Its been previously shown that the rate of hypo-osmotic shock dictates the survival probability (3). To investigate how a single channel contributes to survival, we queried survival at several shock rates with varying MscL copy number. In the main text of this work, we separated our experiments into arbitrary bins of "fast" (\(\geq\) 1.0 Hz) and "slow" (\(<\) 1.0 Hz) shock rates. In this section, we discuss our rationale for coarse graining our data into these two groupings.

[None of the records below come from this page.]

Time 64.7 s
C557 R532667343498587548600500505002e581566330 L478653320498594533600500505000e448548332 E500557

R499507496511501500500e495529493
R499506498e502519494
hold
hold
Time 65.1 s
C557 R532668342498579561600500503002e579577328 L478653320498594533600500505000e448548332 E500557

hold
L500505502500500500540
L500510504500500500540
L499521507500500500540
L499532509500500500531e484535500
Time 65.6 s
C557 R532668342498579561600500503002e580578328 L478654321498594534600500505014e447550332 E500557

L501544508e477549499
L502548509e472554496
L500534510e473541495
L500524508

As is discussed in the main text and in the supplemental section Logistic Regression, we used a bin-free method of estimating the survival probability given the MscL channel copy number as a predictor variable. While this method requires no binning of the data, it requires a data set that sufficiently covers the physiological range of channel copy number to accurately allow prediction of survivability. Fig. 4 shows the results of the logistic regression treating each shock rate as an individual data set. The most striking feature of the plots shown in Fig. 4 is the inconsistent behavior of the predicted survivability from shock rate to shock rate. The appearance of bottle necks in the credible regions for some shock rates (0.2Hz, 0.5Hz, 2.00Hz, and 2.20 Hz) appear due to a high density of measurements within a narrow range of the channel copy number at the narrowest point in the bottle neck. While this results in a seemingly accurate prediction of the survival probability at that point, the lack of data in other copy number regimes severely limits our extrapolation outside of the copy number range of that data set. Other shock rates (0.018 Hz, 0.04 Hz, and 1.00 Hz) demonstrate completely pathological survival probability curves due to either complete survival or complete death of the population.

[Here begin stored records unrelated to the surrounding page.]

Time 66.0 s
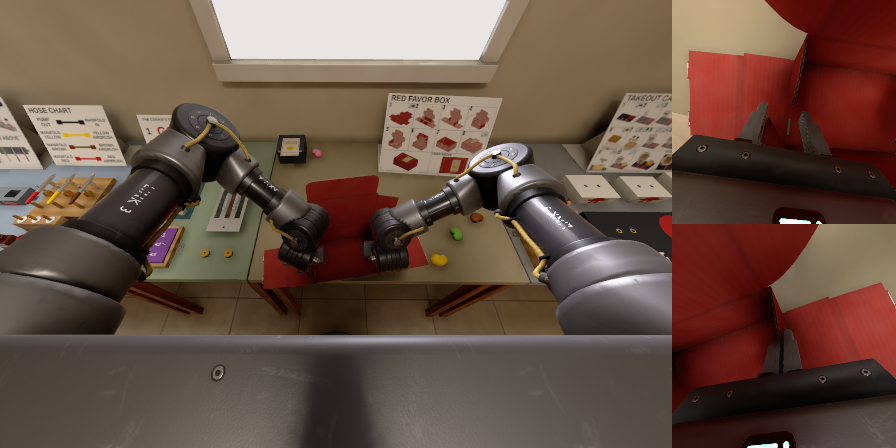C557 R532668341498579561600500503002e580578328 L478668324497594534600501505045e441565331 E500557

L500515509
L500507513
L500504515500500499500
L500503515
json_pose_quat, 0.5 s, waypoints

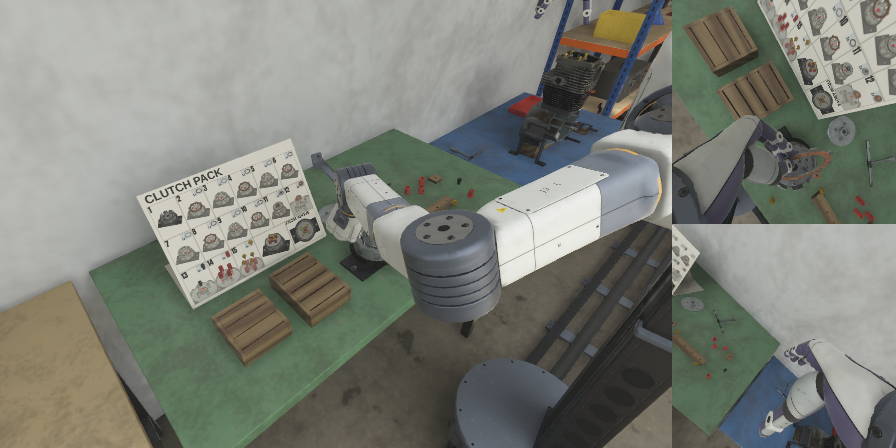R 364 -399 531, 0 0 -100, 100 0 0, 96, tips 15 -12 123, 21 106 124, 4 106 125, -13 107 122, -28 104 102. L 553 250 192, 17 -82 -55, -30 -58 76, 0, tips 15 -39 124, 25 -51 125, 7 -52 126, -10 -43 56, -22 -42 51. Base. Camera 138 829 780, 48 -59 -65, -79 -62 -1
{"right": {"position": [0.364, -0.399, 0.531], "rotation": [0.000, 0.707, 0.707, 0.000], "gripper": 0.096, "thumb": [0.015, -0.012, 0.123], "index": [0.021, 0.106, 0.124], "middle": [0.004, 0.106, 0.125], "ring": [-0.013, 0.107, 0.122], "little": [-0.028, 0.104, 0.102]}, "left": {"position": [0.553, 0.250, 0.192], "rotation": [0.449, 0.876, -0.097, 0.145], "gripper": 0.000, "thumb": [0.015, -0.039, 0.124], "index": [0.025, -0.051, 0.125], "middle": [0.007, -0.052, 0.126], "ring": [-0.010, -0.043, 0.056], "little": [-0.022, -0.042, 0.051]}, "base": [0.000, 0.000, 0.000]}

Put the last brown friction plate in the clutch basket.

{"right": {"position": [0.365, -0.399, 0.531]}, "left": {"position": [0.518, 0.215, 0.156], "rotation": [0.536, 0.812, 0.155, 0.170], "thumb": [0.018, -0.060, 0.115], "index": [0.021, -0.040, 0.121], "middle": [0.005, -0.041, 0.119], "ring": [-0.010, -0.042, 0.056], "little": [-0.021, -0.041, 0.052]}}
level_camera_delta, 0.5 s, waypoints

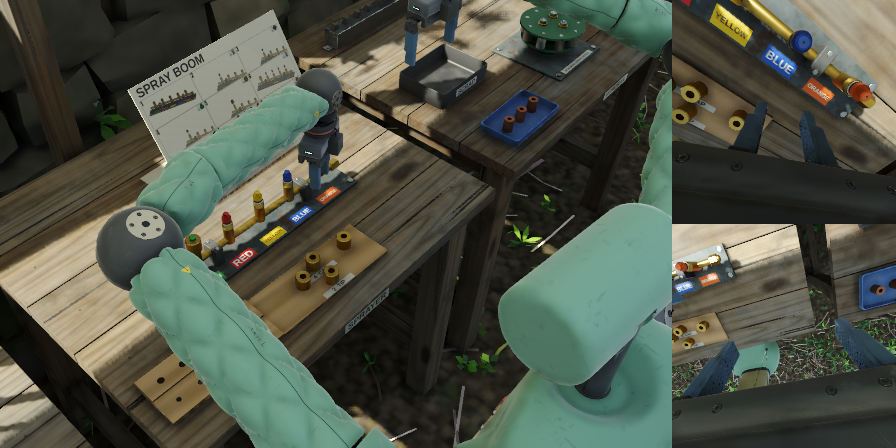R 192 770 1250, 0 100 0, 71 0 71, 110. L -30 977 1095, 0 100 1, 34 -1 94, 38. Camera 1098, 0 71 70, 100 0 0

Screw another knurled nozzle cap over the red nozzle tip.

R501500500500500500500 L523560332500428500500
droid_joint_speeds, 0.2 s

Ideally, we would like to have a wide range of MscL channel copy numbers at each shock rate shown in Fig. 4. However, the low-throughput nature of these single-cell measurements prohibits completion of this within a reasonable time frame. It is also unlikely that thoroughly dissecting the shock rate dependence will change the overall finding from our work that several hundred MscL channels are needed to convey survival under hypo-osmotic stress.
Given the data shown in Fig. 4, we can try to combine the data sets into several bins. Fig. 5 shows the data presented in Fig. 4 separated into "slow" (\(<\) 0.5 Hz, A), "intermediate" (0.5 - 1.0 Hz, B), and "fast" (\(>\) 1.0 Hz, C) shock groups. Using these groupings, the full range of MscL channel copy numbers are covered for each case, with the intermediate shock rate sparsely sampling copy numbers greater than 200 channels per cell. In all three of these cases, the same qualitative story is told -- several hundred channels per cell are necessary for an appreciable level of survival when subjected to an osmotic shock. This argument is strengthened when examining the predicted survival probability by considering all shock rates as a single group, shown in Fig. 5D. This treatment tells nearly the same quantitative and qualitative story as the three rate grouping shown in this section and the two rate grouping presented in the main text. While there does appear to be a dependence on the shock rate for survival when only MscL is expressed, the effect is relatively weak with overlapping credible regions for the logistic regression across the all curves. To account for the sparse sampling of high copy numbers observed in the intermediate shock group, we split this set and partitioned the measurements into either the "slow" (\(<\) 1.0 Hz) or "fast" (\(\geq\) 1.0 Hz) groups presented in the main text of this work.